A neutron with an energy of `4.6 MeV` collides elastically with proton and is retarded. Assuming that upon each collision the neutron is deflected by `45^(@)`, find the number of collisions which will reduce its energy to `0.23 eV`.

Mass of neutron`~~` mass of proton `=m`

From conservation of momentum in y-direction
`sqrt(2mK_(1)) sin 45^(@)=sqrt(2mK_(2)) sin theta`.....(i)
In x-direction `sqrt(2mK_(0))-sqrt(2mK_(1))cos 45^(@)=sqrt(2mK_(2))cos theta`.....(ii)
Squaring and adding equation (i) and (ii), we have
`K_(2)=K_(1)+K_(0)-sqrt(2K_(0)K_(1))`......(iii)

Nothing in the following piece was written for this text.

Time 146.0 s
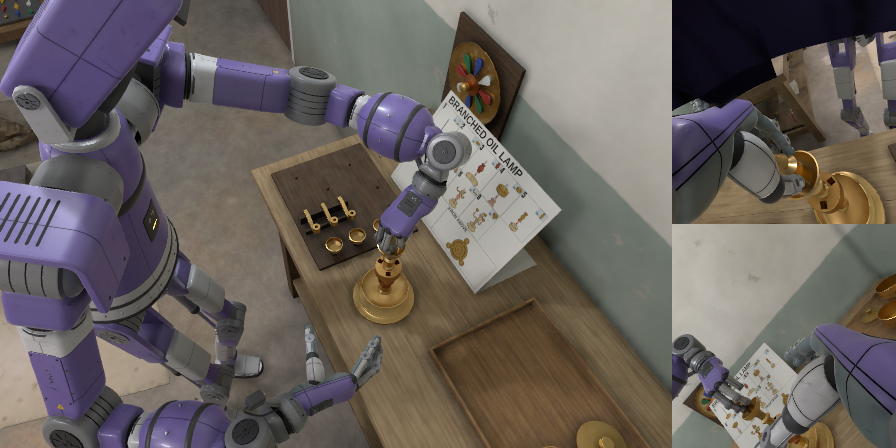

From conservation of energy
`K_(2)=K_(0)-K_(1)`.......(iv)
Solving equations (iii) and (iv), we get
`K_(1)=(K_(0))/(2)`
i.e., after each collision energy remains half. Therefore, after `n` collisions,
`K_(n)=K_(0)((1)/(2))^(n)`
`:. 0.23-(4.6xx10^(6))((1)/(2))^(n) 2^(n)=(4.6xx10^(6))/(0.23)`
Taking log and solving, we get
`n ~~ 24`